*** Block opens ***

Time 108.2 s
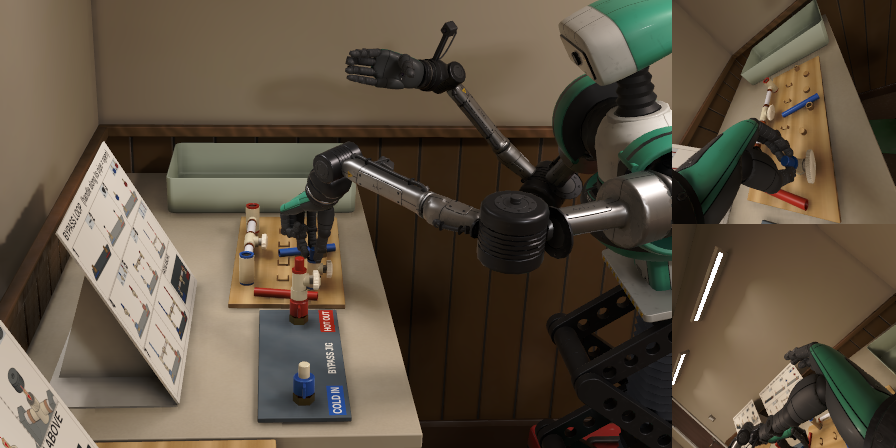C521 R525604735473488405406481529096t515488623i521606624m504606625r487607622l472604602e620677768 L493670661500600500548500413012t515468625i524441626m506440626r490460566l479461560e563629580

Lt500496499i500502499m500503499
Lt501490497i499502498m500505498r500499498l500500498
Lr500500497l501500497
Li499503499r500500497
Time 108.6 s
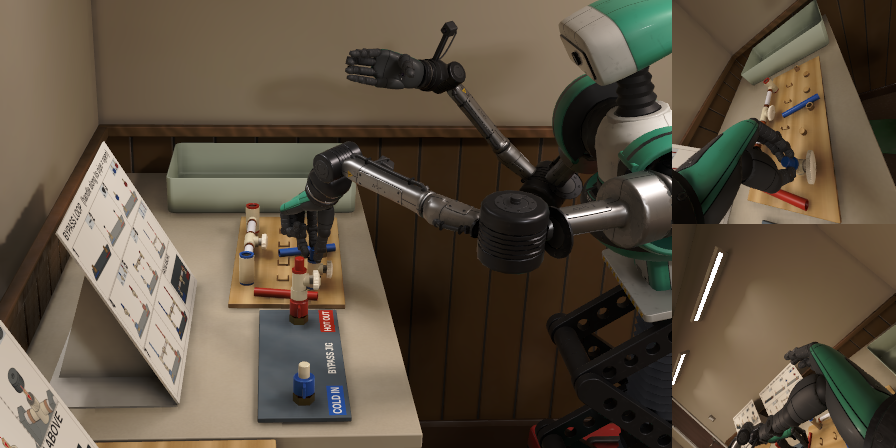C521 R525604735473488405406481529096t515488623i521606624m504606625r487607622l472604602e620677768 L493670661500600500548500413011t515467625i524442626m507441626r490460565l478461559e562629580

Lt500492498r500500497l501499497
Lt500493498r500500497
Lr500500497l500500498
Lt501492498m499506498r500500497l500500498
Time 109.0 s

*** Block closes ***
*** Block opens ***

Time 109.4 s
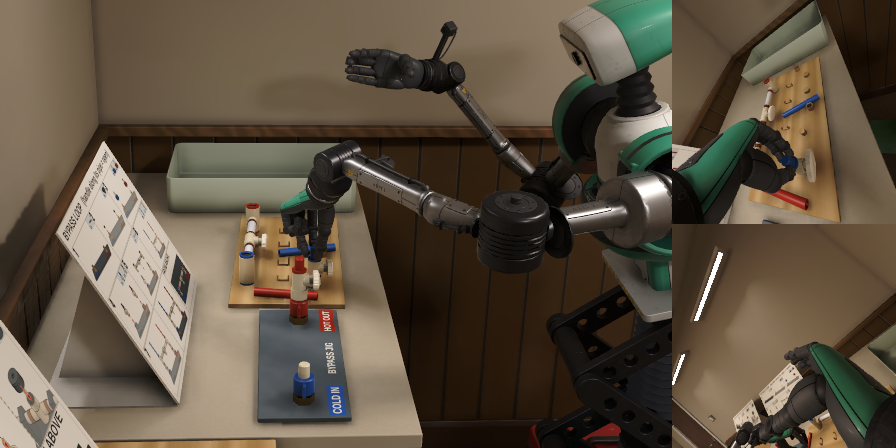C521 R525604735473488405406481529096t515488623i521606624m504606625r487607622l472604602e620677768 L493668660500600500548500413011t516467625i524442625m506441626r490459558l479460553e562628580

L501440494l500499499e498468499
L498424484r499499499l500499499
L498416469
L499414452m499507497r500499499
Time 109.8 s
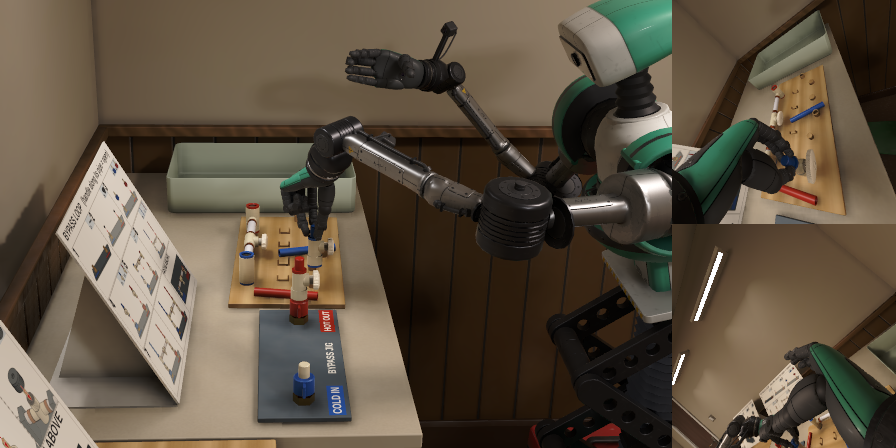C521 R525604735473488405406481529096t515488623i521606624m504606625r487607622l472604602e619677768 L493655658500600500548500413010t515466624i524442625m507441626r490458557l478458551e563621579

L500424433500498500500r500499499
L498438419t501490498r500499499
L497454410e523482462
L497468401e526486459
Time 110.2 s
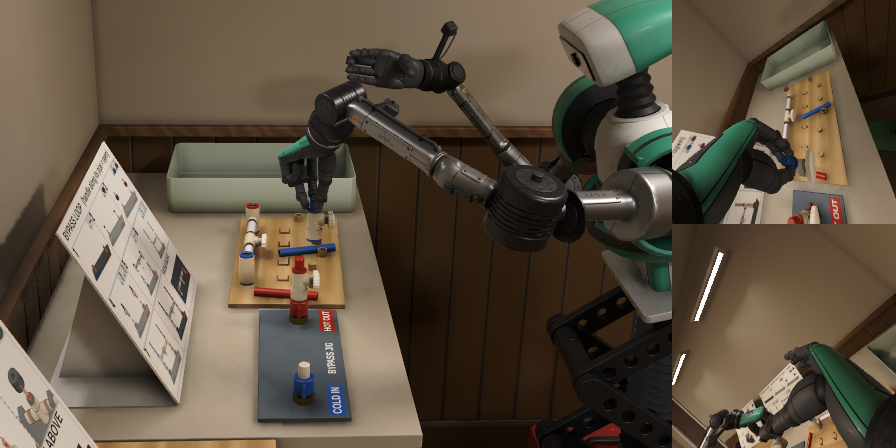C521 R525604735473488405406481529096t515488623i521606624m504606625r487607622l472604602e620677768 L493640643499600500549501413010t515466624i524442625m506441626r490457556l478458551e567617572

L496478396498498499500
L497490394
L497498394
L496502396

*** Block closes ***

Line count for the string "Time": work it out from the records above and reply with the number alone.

6